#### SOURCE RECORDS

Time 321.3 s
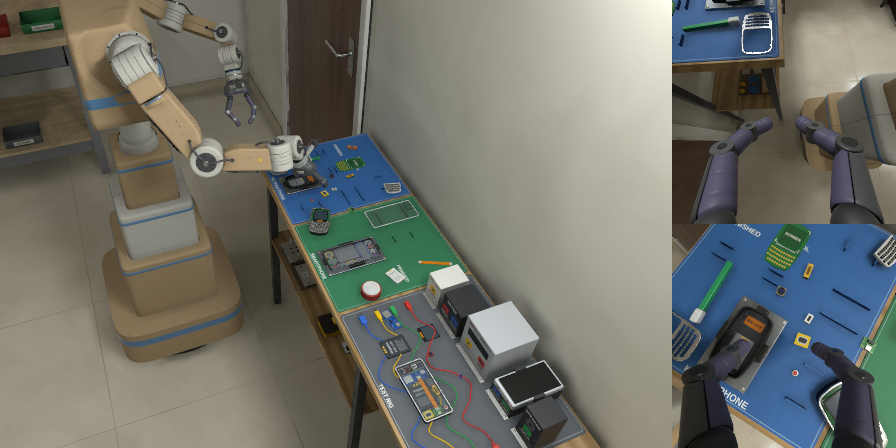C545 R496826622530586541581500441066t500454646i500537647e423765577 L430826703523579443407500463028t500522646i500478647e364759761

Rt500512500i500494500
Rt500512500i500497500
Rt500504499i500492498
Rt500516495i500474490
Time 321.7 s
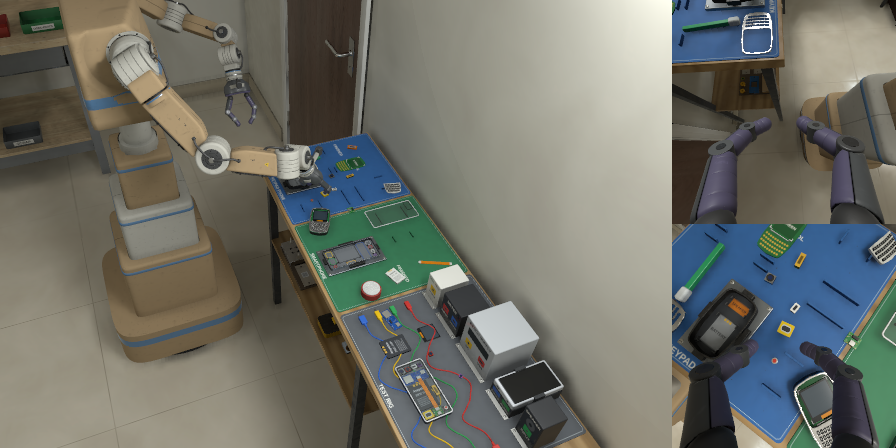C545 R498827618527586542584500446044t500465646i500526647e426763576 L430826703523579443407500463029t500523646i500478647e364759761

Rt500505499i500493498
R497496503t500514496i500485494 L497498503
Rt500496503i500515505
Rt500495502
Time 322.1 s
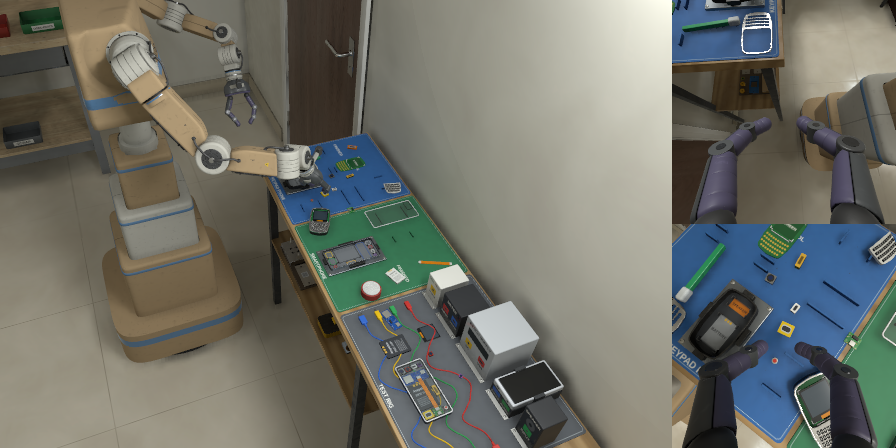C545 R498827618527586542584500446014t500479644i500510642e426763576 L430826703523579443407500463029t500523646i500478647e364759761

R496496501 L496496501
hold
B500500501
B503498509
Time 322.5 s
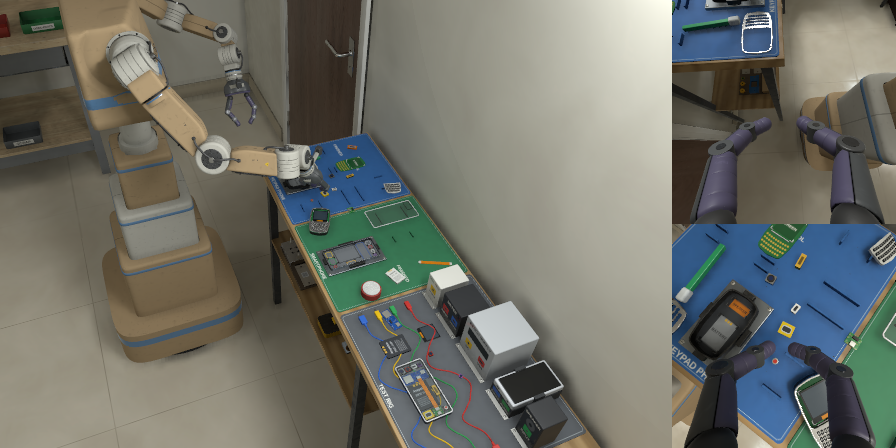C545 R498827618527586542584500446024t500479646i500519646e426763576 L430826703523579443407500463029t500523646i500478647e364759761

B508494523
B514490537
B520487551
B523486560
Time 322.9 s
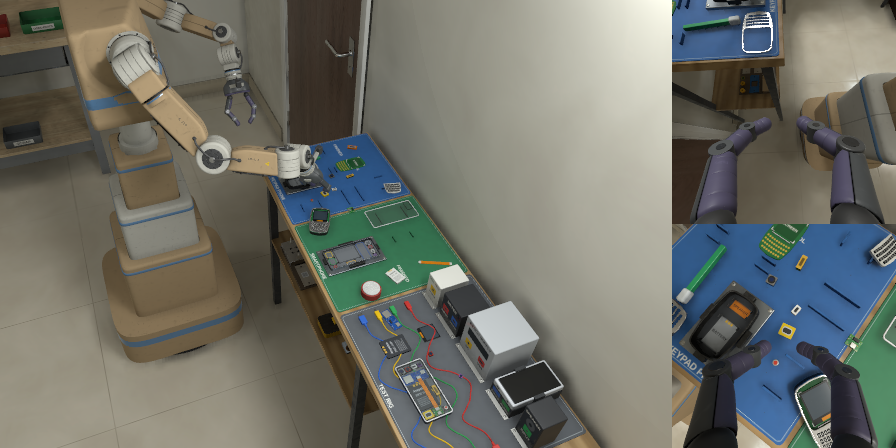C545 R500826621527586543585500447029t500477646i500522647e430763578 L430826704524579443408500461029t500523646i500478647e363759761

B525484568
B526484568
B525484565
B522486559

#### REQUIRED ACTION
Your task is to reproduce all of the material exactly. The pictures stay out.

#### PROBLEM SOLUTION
Time 321.3 s
C545 R496826622530586541581500441066t500454646i500537647e423765577 L430826703523579443407500463028t500522646i500478647e364759761

Rt500512500i500494500
Rt500512500i500497500
Rt500504499i500492498
Rt500516495i500474490
Time 321.7 s
C545 R498827618527586542584500446044t500465646i500526647e426763576 L430826703523579443407500463029t500523646i500478647e364759761

Rt500505499i500493498
R497496503t500514496i500485494 L497498503
Rt500496503i500515505
Rt500495502
Time 322.1 s
C545 R498827618527586542584500446014t500479644i500510642e426763576 L430826703523579443407500463029t500523646i500478647e364759761

R496496501 L496496501
hold
B500500501
B503498509
Time 322.5 s
C545 R498827618527586542584500446024t500479646i500519646e426763576 L430826703523579443407500463029t500523646i500478647e364759761

B508494523
B514490537
B520487551
B523486560
Time 322.9 s
C545 R500826621527586543585500447029t500477646i500522647e430763578 L430826704524579443408500461029t500523646i500478647e363759761

B525484568
B526484568
B525484565
B522486559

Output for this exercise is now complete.